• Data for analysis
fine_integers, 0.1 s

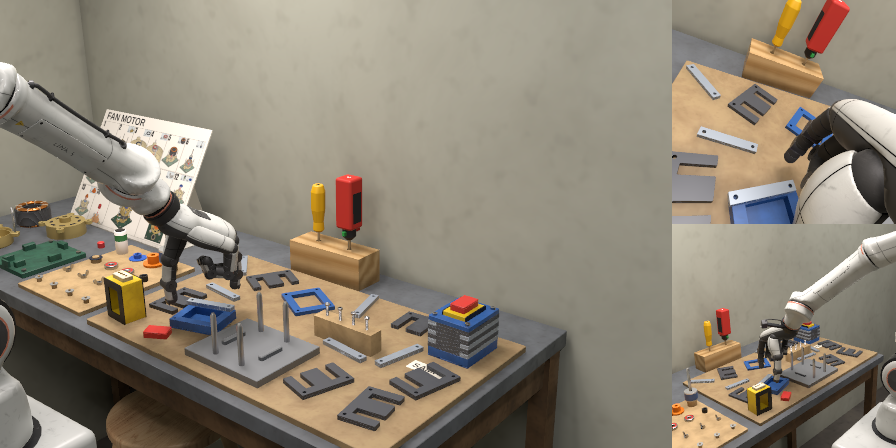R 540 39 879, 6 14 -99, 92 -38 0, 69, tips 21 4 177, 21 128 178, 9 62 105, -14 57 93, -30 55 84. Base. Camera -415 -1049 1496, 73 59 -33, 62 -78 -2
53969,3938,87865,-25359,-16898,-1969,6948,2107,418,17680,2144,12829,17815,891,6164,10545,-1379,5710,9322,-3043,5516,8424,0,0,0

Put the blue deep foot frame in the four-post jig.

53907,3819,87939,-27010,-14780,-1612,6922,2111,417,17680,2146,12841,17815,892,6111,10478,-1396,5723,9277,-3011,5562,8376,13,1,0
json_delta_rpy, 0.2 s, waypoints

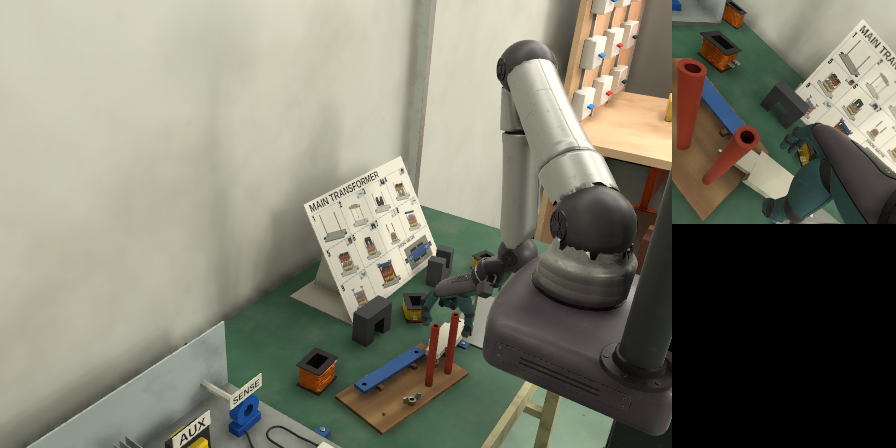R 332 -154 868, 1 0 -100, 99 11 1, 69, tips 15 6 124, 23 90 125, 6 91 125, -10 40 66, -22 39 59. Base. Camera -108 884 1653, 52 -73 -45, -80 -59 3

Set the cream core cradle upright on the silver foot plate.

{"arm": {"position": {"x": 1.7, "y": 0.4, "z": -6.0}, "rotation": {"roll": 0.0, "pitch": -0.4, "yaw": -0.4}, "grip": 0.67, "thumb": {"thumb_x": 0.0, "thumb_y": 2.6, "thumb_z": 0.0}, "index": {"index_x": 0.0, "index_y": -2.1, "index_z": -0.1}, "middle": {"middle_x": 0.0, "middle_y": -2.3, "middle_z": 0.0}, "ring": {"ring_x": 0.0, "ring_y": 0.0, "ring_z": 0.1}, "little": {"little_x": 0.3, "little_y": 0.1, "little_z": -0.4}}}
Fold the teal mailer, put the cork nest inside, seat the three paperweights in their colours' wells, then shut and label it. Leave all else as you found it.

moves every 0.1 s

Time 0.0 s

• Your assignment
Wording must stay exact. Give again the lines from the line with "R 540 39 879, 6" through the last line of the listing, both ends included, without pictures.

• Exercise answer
R 540 39 879, 6 14 -99, 92 -38 0, 69, tips 21 4 177, 21 128 178, 9 62 105, -14 57 93, -30 55 84. Base. Camera -415 -1049 1496, 73 59 -33, 62 -78 -2
53969,3938,87865,-25359,-16898,-1969,6948,2107,418,17680,2144,12829,17815,891,6164,10545,-1379,5710,9322,-3043,5516,8424,0,0,0

Put the blue deep foot frame in the four-post jig.

53907,3819,87939,-27010,-14780,-1612,6922,2111,417,17680,2146,12841,17815,892,6111,10478,-1396,5723,9277,-3011,5562,8376,13,1,0
json_delta_rpy, 0.2 s, waypoints

R 332 -154 868, 1 0 -100, 99 11 1, 69, tips 15 6 124, 23 90 125, 6 91 125, -10 40 66, -22 39 59. Base. Camera -108 884 1653, 52 -73 -45, -80 -59 3

Set the cream core cradle upright on the silver foot plate.

{"arm": {"position": {"x": 1.7, "y": 0.4, "z": -6.0}, "rotation": {"roll": 0.0, "pitch": -0.4, "yaw": -0.4}, "grip": 0.67, "thumb": {"thumb_x": 0.0, "thumb_y": 2.6, "thumb_z": 0.0}, "index": {"index_x": 0.0, "index_y": -2.1, "index_z": -0.1}, "middle": {"middle_x": 0.0, "middle_y": -2.3, "middle_z": 0.0}, "ring": {"ring_x": 0.0, "ring_y": 0.0, "ring_z": 0.1}, "little": {"little_x": 0.3, "little_y": 0.1, "little_z": -0.4}}}
Fold the teal mailer, put the cork nest inside, seat the three paperweights in their colours' wells, then shut and label it. Leave all else as you found it.

moves every 0.1 s

Time 0.0 s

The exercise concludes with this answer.